O'Hern takes narrow lead in Heineken Classic

MELBOURNE: Australian left-hander Nick O'Hern fired an eight-under par 63 to fend off the chasing pack and lead the US$1.55mil Heineken Classic after the third round yesterday. 

O'Hern, still feeling the effects of a knee operation late last year, forged to a one-stroke lead over compatriots Jarrod Lyle and Craig Parry on 14-under 199. 

Lyle, who fought off leukaemia six years ago as a teenager, had a five-under 66 and three-time Australian Masters champion Parry carded six-under 65 to be on 13-under 200. 

South Africa's world number three Ernie Els closed in on his fourth consecutive victory in the co-sanctioned European Tour event to be three strokes off the lead in fourth spot on 11-under 202 heading into today's closing 18 holes. 

“I love to get myself into position and if I get in there and play for a championship on Sunday I feel I've got another chance although I made some mistakes today,” said Els, who had a five-under 66 with an eagle, six birdies and three bogeys. 

WHAT A MESS: South Africa's Ernie Els (right) looks at his golf ball as it lies among TV cables alongside the 18th fairway during the third day of the Heineken Classic in Melbourne. Els finished the day tied with Brett Rumford in fourth place.--REUTERSpic

“I was eight shots ahead last year and now I'm three behind, you just take it as it comes. Last year I played it flawlessly for three rounds and this year I've made quite a few mistakes but I'm still in there with a shout.  

“It will take a bit of an effort tomorrow but I feel up for it and I feel I'll have a chance coming down the last holes.” 

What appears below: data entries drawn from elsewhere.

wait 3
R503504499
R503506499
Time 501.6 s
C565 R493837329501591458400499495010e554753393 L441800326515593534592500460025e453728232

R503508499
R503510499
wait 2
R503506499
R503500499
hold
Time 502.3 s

It is a clogged leaderboard after 54 holes with any one of eight golfers within five shots of O'Hern and in with a winning chance today. 

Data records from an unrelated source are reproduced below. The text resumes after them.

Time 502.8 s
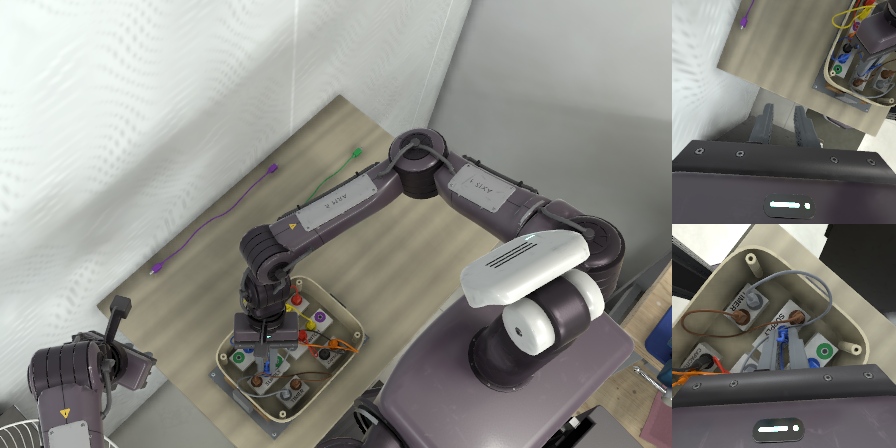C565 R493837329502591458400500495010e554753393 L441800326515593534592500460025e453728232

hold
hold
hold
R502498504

O'Hern, who hasn't won an Australian tournament since the 1999 Coolum Classic, hung on early as playing partner Els exploded away with a birdie-eagle start at the opening two holes. 

But O'Hern played solidly to go out in five-under and picked up three more birdies on the homeward nine holes to climb to the top of the leaderboard. 

“I won back in Australia in 1999 so it's been a long time since my last home win and I had a chance in the Heineken when it was last played at the Vines (Perth) in 2001,” O'Hern said. 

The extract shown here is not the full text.